Sunday, October 16, 2022



I am presently in hospital with an infected leg that needs IV antibiotics, so here are some word origins:



Selman Waksman, the microbiologist who discovered streptomycin, first used the word "antibiotic" in the medical sense in 1943. It's two words. Ii comes from the Greek and Latin roots for against life. 

However, about 120 years earlier, the original meaning of antibiotics described opposition to believing in the presence or the possibility of life outside the planet Earth. A famous naval commander, Matthew Maury, a founder of the U.S. Naval Observatory, actually coined the word antibiotic in his 1860 textbook "Physical Geography of the Sea and Its Meteorology." He argued in his book against extra terrestrial life forms. 

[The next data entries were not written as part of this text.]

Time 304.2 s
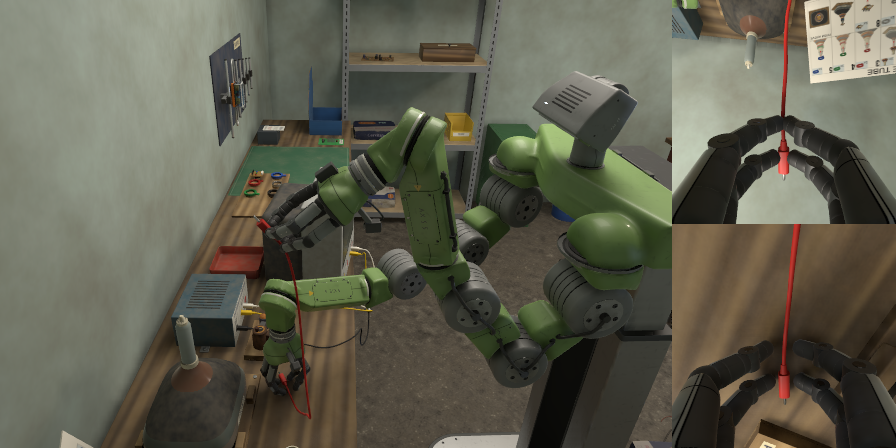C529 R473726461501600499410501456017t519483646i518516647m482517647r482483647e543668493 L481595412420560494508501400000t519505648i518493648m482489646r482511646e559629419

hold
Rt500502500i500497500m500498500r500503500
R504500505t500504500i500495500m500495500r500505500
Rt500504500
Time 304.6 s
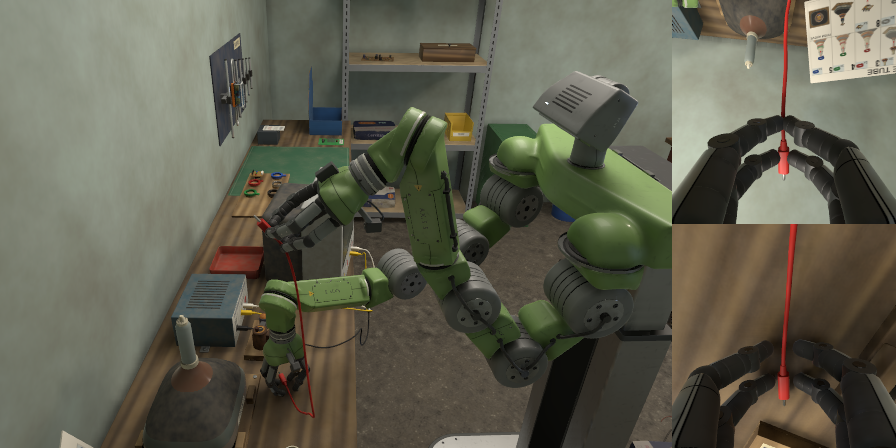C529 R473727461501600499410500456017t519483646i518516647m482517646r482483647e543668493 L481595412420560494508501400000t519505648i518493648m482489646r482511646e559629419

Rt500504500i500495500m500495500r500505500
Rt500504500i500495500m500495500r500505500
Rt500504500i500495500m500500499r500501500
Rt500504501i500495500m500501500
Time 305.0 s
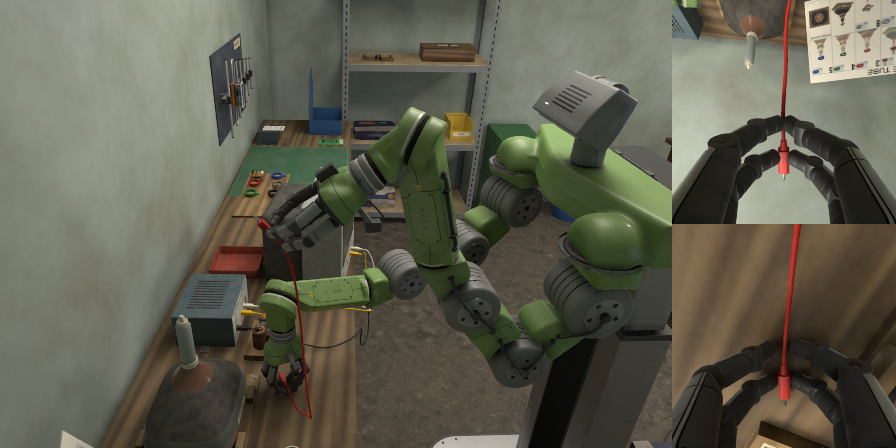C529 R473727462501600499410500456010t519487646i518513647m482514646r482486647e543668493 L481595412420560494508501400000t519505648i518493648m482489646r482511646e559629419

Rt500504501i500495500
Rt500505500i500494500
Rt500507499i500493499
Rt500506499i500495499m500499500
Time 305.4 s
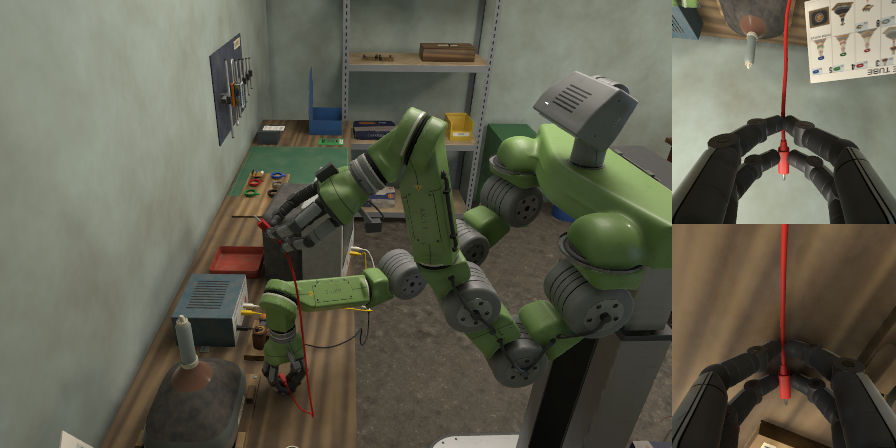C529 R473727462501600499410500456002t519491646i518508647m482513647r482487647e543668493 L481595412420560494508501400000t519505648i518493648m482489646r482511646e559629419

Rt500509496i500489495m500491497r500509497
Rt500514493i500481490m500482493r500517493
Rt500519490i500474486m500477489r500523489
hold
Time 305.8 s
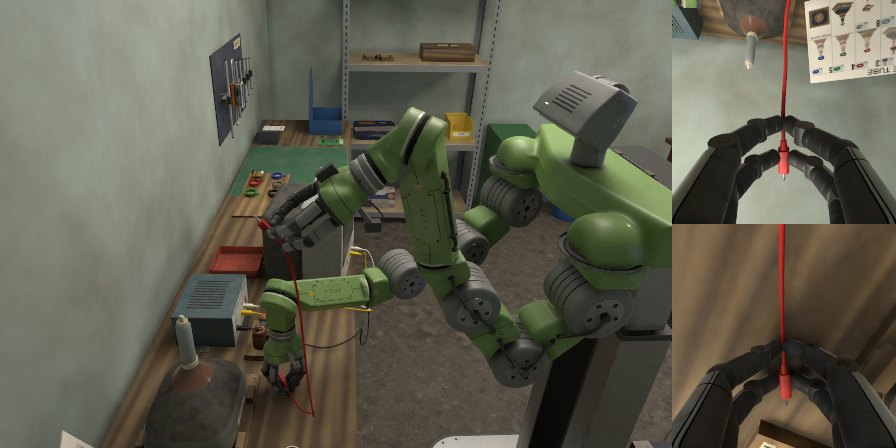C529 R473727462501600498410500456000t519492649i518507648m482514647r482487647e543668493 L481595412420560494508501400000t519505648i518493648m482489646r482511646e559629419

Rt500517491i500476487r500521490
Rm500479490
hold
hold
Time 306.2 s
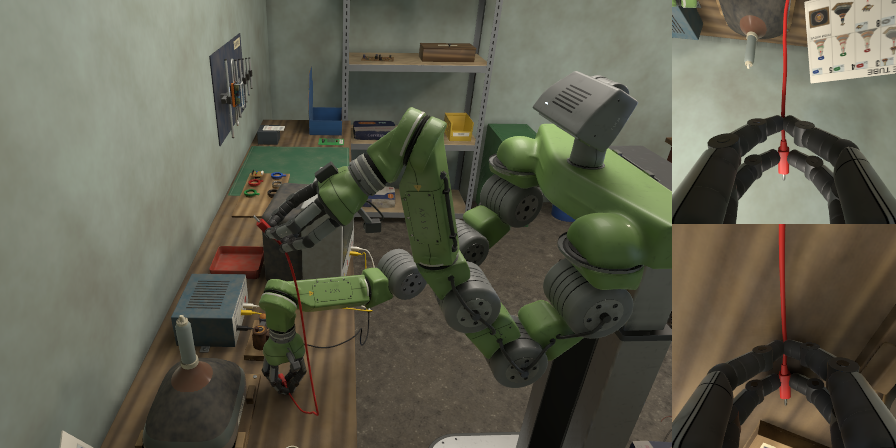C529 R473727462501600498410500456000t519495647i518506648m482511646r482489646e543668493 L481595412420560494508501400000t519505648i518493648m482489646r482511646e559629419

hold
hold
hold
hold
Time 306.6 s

By 1890, it was revised by a French microbiologist named Pierre Vuillemin, who used it to describe any compound or chemical that was injurious or destructive to living matter, especially microorganisms.



infection dates from the late 14th century, meaning "infectious disease; contaminated condition;" from Old French infeccion "contamination, poisoning" (13c.) and directly from Late Latin infectionem "infection, contagion."

Meaning "communication of disease by agency of air or water" (distinguished from contagion, which is body-to-body communication), is from 1540s.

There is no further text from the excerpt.